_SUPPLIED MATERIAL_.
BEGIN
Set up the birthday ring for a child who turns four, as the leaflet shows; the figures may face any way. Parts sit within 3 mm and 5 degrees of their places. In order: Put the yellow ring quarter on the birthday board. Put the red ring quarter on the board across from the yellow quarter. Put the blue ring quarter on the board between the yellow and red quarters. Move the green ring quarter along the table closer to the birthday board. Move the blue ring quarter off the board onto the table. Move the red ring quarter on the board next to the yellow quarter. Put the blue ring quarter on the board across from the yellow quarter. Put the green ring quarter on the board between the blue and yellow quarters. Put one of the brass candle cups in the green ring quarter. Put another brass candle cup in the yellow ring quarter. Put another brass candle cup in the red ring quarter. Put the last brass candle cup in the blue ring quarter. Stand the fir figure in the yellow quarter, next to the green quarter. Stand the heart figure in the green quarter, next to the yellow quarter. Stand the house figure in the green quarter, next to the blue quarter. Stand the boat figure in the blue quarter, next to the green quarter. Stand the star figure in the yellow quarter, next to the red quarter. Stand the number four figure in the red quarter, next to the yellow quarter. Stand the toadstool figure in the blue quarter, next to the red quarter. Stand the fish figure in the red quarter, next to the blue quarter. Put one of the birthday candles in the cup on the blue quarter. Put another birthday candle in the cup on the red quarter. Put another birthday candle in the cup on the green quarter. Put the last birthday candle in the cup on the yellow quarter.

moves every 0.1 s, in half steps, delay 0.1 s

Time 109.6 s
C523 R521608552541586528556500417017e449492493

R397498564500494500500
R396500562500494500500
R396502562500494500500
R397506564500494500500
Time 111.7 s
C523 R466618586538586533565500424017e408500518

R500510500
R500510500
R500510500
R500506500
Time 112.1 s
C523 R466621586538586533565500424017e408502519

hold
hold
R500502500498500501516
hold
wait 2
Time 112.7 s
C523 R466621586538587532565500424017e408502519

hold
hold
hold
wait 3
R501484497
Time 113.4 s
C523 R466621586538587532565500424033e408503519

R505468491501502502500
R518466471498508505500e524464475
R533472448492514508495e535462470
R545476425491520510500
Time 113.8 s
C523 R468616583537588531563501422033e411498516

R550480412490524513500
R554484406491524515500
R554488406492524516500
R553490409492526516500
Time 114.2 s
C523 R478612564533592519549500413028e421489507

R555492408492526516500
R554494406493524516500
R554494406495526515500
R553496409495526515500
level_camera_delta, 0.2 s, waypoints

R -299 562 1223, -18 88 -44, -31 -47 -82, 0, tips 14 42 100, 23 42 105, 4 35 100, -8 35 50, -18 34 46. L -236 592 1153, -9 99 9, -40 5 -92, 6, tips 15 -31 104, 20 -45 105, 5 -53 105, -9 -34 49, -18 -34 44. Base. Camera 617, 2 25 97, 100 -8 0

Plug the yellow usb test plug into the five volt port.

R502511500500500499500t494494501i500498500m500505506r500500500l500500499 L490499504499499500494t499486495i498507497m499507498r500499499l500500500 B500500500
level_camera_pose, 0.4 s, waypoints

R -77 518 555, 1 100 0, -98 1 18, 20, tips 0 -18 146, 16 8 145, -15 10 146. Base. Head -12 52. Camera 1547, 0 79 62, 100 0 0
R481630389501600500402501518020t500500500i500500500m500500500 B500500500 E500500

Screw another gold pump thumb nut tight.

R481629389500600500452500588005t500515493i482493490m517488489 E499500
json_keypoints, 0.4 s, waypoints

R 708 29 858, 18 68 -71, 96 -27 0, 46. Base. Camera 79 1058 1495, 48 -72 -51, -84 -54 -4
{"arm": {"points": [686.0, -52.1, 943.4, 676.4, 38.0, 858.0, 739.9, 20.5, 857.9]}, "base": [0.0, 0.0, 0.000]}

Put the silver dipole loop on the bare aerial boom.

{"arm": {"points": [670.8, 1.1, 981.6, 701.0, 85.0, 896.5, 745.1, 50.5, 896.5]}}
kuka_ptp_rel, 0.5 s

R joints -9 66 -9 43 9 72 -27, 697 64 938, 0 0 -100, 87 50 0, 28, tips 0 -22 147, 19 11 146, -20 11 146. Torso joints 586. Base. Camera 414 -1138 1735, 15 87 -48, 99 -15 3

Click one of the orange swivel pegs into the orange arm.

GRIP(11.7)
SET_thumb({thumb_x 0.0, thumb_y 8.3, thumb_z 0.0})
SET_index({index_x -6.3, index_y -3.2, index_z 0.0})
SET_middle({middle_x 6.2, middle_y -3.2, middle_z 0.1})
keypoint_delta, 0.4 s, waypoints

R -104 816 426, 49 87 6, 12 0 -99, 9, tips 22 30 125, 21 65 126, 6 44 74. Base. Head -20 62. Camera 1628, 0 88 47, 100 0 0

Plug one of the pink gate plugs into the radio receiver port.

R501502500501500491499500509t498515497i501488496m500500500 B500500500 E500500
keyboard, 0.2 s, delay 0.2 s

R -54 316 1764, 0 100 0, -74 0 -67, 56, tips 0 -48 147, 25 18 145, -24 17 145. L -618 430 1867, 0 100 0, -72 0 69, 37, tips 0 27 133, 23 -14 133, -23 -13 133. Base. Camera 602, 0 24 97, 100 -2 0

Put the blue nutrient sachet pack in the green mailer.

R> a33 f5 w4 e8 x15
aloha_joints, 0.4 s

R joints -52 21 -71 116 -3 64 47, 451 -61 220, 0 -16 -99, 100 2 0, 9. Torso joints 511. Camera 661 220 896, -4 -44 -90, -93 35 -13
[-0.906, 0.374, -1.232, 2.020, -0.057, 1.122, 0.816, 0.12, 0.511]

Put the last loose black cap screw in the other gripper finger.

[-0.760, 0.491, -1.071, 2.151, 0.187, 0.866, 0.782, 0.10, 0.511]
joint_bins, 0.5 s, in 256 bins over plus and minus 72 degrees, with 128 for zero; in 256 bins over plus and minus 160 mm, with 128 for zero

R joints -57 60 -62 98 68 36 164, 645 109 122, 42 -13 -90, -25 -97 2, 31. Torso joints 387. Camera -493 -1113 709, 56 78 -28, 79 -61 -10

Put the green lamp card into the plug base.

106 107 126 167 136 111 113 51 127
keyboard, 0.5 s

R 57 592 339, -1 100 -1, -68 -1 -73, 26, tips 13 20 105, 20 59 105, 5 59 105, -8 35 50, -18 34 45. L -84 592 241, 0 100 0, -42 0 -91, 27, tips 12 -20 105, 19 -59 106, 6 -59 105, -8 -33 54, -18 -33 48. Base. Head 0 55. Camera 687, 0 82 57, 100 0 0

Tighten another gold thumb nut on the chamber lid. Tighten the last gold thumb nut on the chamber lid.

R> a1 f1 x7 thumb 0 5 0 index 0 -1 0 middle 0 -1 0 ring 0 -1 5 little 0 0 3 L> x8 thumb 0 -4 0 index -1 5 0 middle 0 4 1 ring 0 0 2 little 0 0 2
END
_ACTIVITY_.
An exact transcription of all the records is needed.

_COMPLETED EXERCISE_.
Set up the birthday ring for a child who turns four, as the leaflet shows; the figures may face any way. Parts sit within 3 mm and 5 degrees of their places. In order: Put the yellow ring quarter on the birthday board. Put the red ring quarter on the board across from the yellow quarter. Put the blue ring quarter on the board between the yellow and red quarters. Move the green ring quarter along the table closer to the birthday board. Move the blue ring quarter off the board onto the table. Move the red ring quarter on the board next to the yellow quarter. Put the blue ring quarter on the board across from the yellow quarter. Put the green ring quarter on the board between the blue and yellow quarters. Put one of the brass candle cups in the green ring quarter. Put another brass candle cup in the yellow ring quarter. Put another brass candle cup in the red ring quarter. Put the last brass candle cup in the blue ring quarter. Stand the fir figure in the yellow quarter, next to the green quarter. Stand the heart figure in the green quarter, next to the yellow quarter. Stand the house figure in the green quarter, next to the blue quarter. Stand the boat figure in the blue quarter, next to the green quarter. Stand the star figure in the yellow quarter, next to the red quarter. Stand the number four figure in the red quarter, next to the yellow quarter. Stand the toadstool figure in the blue quarter, next to the red quarter. Stand the fish figure in the red quarter, next to the blue quarter. Put one of the birthday candles in the cup on the blue quarter. Put another birthday candle in the cup on the red quarter. Put another birthday candle in the cup on the green quarter. Put the last birthday candle in the cup on the yellow quarter.

moves every 0.1 s, in half steps, delay 0.1 s

Time 109.6 s
C523 R521608552541586528556500417017e449492493

R397498564500494500500
R396500562500494500500
R396502562500494500500
R397506564500494500500
Time 111.7 s
C523 R466618586538586533565500424017e408500518

R500510500
R500510500
R500510500
R500506500
Time 112.1 s
C523 R466621586538586533565500424017e408502519

hold
hold
R500502500498500501516
hold
wait 2
Time 112.7 s
C523 R466621586538587532565500424017e408502519

hold
hold
hold
wait 3
R501484497
Time 113.4 s
C523 R466621586538587532565500424033e408503519

R505468491501502502500
R518466471498508505500e524464475
R533472448492514508495e535462470
R545476425491520510500
Time 113.8 s
C523 R468616583537588531563501422033e411498516

R550480412490524513500
R554484406491524515500
R554488406492524516500
R553490409492526516500
Time 114.2 s
C523 R478612564533592519549500413028e421489507

R555492408492526516500
R554494406493524516500
R554494406495526515500
R553496409495526515500
level_camera_delta, 0.2 s, waypoints

R -299 562 1223, -18 88 -44, -31 -47 -82, 0, tips 14 42 100, 23 42 105, 4 35 100, -8 35 50, -18 34 46. L -236 592 1153, -9 99 9, -40 5 -92, 6, tips 15 -31 104, 20 -45 105, 5 -53 105, -9 -34 49, -18 -34 44. Base. Camera 617, 2 25 97, 100 -8 0

Plug the yellow usb test plug into the five volt port.

R502511500500500499500t494494501i500498500m500505506r500500500l500500499 L490499504499499500494t499486495i498507497m499507498r500499499l500500500 B500500500
level_camera_pose, 0.4 s, waypoints

R -77 518 555, 1 100 0, -98 1 18, 20, tips 0 -18 146, 16 8 145, -15 10 146. Base. Head -12 52. Camera 1547, 0 79 62, 100 0 0
R481630389501600500402501518020t500500500i500500500m500500500 B500500500 E500500

Screw another gold pump thumb nut tight.

R481629389500600500452500588005t500515493i482493490m517488489 E499500
json_keypoints, 0.4 s, waypoints

R 708 29 858, 18 68 -71, 96 -27 0, 46. Base. Camera 79 1058 1495, 48 -72 -51, -84 -54 -4
{"arm": {"points": [686.0, -52.1, 943.4, 676.4, 38.0, 858.0, 739.9, 20.5, 857.9]}, "base": [0.0, 0.0, 0.000]}

Put the silver dipole loop on the bare aerial boom.

{"arm": {"points": [670.8, 1.1, 981.6, 701.0, 85.0, 896.5, 745.1, 50.5, 896.5]}}
kuka_ptp_rel, 0.5 s

R joints -9 66 -9 43 9 72 -27, 697 64 938, 0 0 -100, 87 50 0, 28, tips 0 -22 147, 19 11 146, -20 11 146. Torso joints 586. Base. Camera 414 -1138 1735, 15 87 -48, 99 -15 3

Click one of the orange swivel pegs into the orange arm.

GRIP(11.7)
SET_thumb({thumb_x 0.0, thumb_y 8.3, thumb_z 0.0})
SET_index({index_x -6.3, index_y -3.2, index_z 0.0})
SET_middle({middle_x 6.2, middle_y -3.2, middle_z 0.1})
keypoint_delta, 0.4 s, waypoints

R -104 816 426, 49 87 6, 12 0 -99, 9, tips 22 30 125, 21 65 126, 6 44 74. Base. Head -20 62. Camera 1628, 0 88 47, 100 0 0

Plug one of the pink gate plugs into the radio receiver port.

R501502500501500491499500509t498515497i501488496m500500500 B500500500 E500500
keyboard, 0.2 s, delay 0.2 s

R -54 316 1764, 0 100 0, -74 0 -67, 56, tips 0 -48 147, 25 18 145, -24 17 145. L -618 430 1867, 0 100 0, -72 0 69, 37, tips 0 27 133, 23 -14 133, -23 -13 133. Base. Camera 602, 0 24 97, 100 -2 0

Put the blue nutrient sachet pack in the green mailer.

R> a33 f5 w4 e8 x15
aloha_joints, 0.4 s

R joints -52 21 -71 116 -3 64 47, 451 -61 220, 0 -16 -99, 100 2 0, 9. Torso joints 511. Camera 661 220 896, -4 -44 -90, -93 35 -13
[-0.906, 0.374, -1.232, 2.020, -0.057, 1.122, 0.816, 0.12, 0.511]

Put the last loose black cap screw in the other gripper finger.

[-0.760, 0.491, -1.071, 2.151, 0.187, 0.866, 0.782, 0.10, 0.511]
joint_bins, 0.5 s, in 256 bins over plus and minus 72 degrees, with 128 for zero; in 256 bins over plus and minus 160 mm, with 128 for zero

R joints -57 60 -62 98 68 36 164, 645 109 122, 42 -13 -90, -25 -97 2, 31. Torso joints 387. Camera -493 -1113 709, 56 78 -28, 79 -61 -10

Put the green lamp card into the plug base.

106 107 126 167 136 111 113 51 127
keyboard, 0.5 s

R 57 592 339, -1 100 -1, -68 -1 -73, 26, tips 13 20 105, 20 59 105, 5 59 105, -8 35 50, -18 34 45. L -84 592 241, 0 100 0, -42 0 -91, 27, tips 12 -20 105, 19 -59 106, 6 -59 105, -8 -33 54, -18 -33 48. Base. Head 0 55. Camera 687, 0 82 57, 100 0 0

Tighten another gold thumb nut on the chamber lid. Tighten the last gold thumb nut on the chamber lid.

R> a1 f1 x7 thumb 0 5 0 index 0 -1 0 middle 0 -1 0 ring 0 -1 5 little 0 0 3 L> x8 thumb 0 -4 0 index -1 5 0 middle 0 4 1 ring 0 0 2 little 0 0 2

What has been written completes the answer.